Published: 30 January 2019
Reporter: Peter Lathan

Cooper McDonagh, performing his story Brick
Kema Kay, performing his song This Is My City
City of Dreams

“Statistics tell us 32% of children on Tyneside grow up in poverty,” says Ben Dickenson, Executive Producer for City of Dreams, “the percentage in care is high, a third experience mental ill health. But to know what it’s really like to be young in our city you need to listen to young people.”

And that is what Our City Our Story intends to do. It showcases stories made by more than 11,000 children and young people, bringing together dozens of films, poems, animations, performances, virtual reality, alternative city maps and interactive exhibitions, including:

  • Fed Up, a new play about food poverty by Live Youth Theatre
  • I Am the City, a film made by young people from West Newcastle with New Writing North
  • A virtual reality experience about living in care, produced by Curious Monkey
  • Mapping the City, drawing made by 1000s of young people with Northumbria University

The event takes place at Live Theatre on Thursday 7 March 2019 from 1:00 to 6:00 and involves 40 arts, culture, education and community partners. A team of young producers have designed the event programme, which will take over the Live Theatre building to give children and young people from Tyneside a platform to share the things that matter to them.
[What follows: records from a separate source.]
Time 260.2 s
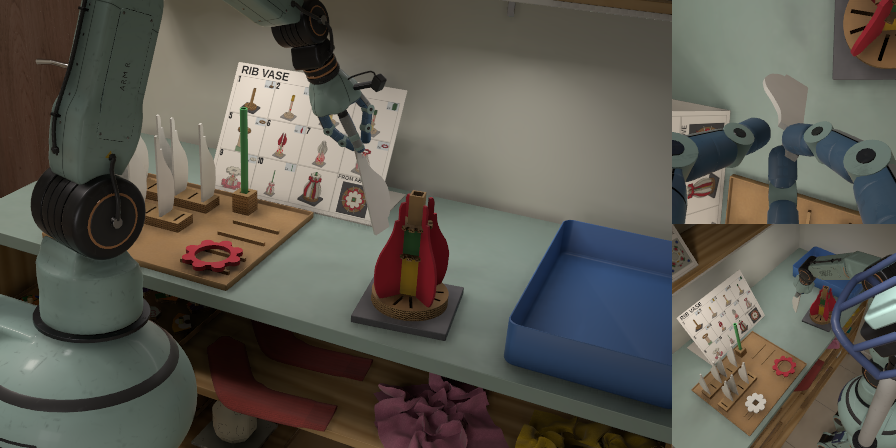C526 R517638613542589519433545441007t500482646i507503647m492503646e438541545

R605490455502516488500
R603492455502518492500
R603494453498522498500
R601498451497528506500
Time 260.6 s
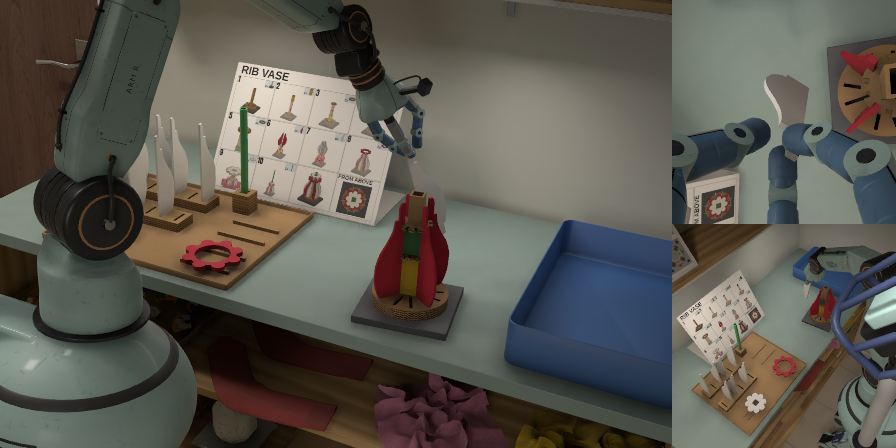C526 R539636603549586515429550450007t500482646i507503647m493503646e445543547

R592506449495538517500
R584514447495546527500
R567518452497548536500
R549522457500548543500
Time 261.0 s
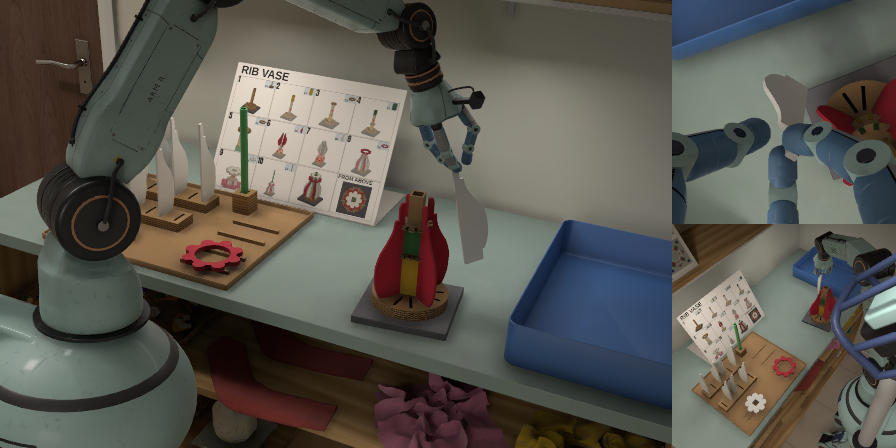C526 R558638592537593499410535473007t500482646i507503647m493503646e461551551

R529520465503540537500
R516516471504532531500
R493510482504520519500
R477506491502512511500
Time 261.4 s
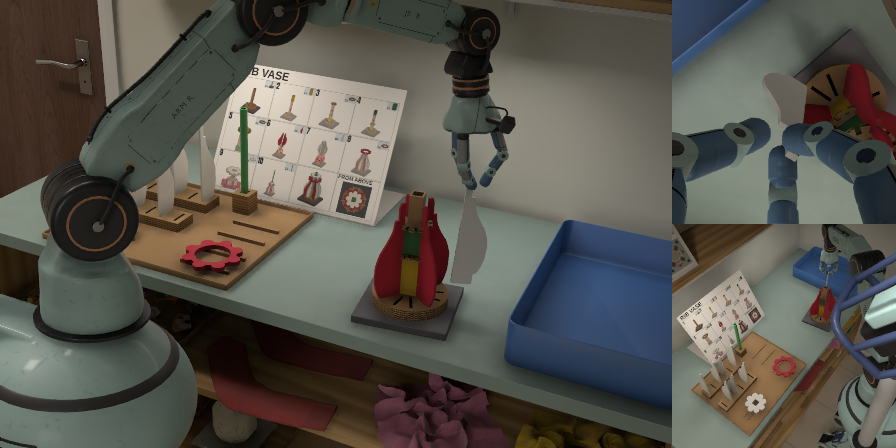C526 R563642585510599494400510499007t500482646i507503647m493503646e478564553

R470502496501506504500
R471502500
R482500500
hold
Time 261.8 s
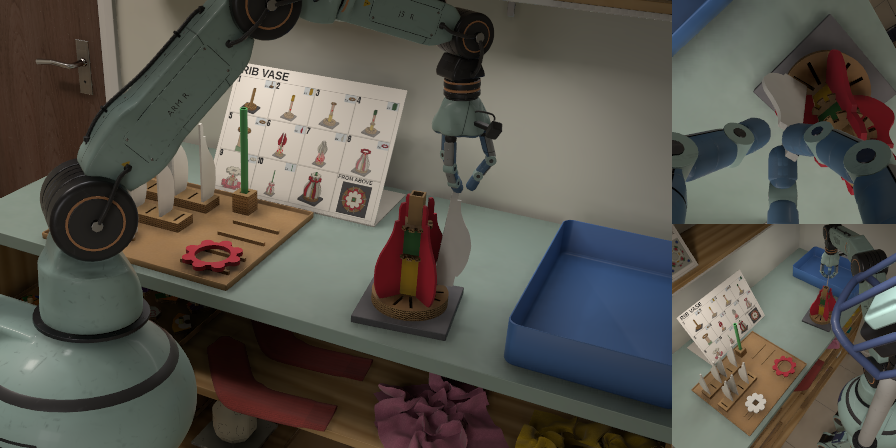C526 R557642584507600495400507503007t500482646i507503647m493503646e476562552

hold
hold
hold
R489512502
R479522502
“No one,” adds Dickenson, “has brought together so many of their stories before.”

Artistic Director of Live Theatre, Joe Douglas said, “Everyone at Live Theatre is buzzing about hosting Our City, Our Story. City of Dreams can change the game. It is hugely ambitious but entirely possible. If the imagination and creative thinking of every young person in Newcastle and Gateshead is nourished and encouraged it can transform the adults that they become.”

Event curator Annalis Burratti added, “producing this event has been an amazing experience. We had dozens of submissions, from virtual reality films, to plays, to music, to art works, even arcade machines. They show the fantastic things young people can make, and together they tell us about the issues that matter to them: poverty, discrimination, abuse, exploitation, gender, growing up in care.”
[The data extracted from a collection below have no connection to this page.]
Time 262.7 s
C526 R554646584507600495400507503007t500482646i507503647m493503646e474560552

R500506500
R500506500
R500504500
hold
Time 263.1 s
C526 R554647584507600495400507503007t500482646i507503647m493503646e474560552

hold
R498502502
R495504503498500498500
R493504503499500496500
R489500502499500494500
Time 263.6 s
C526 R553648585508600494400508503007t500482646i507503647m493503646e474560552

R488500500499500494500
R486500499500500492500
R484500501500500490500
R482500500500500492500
The event concludes with a special session for VIPs, including a panel discussion chaired by comedian Mark Thomas. Panel members include Cllr Gary Haley (cabinet member, Gateshead Council), Cllr Nora Casey (cabinet member, Newcastle City Council) and Vee Pollock (Dean of Culture, Newcastle University).

*Some links, including Amazon, Stageplays.com, Bookshop.org, ATG Tickets, LOVEtheatre, BTG Tickets, Ticketmaster, The Ticket Factory, LW Theatres and QuayTickets, are affiliate links for which BTG may earn a small fee at no extra cost to the purchaser.

Are you sure?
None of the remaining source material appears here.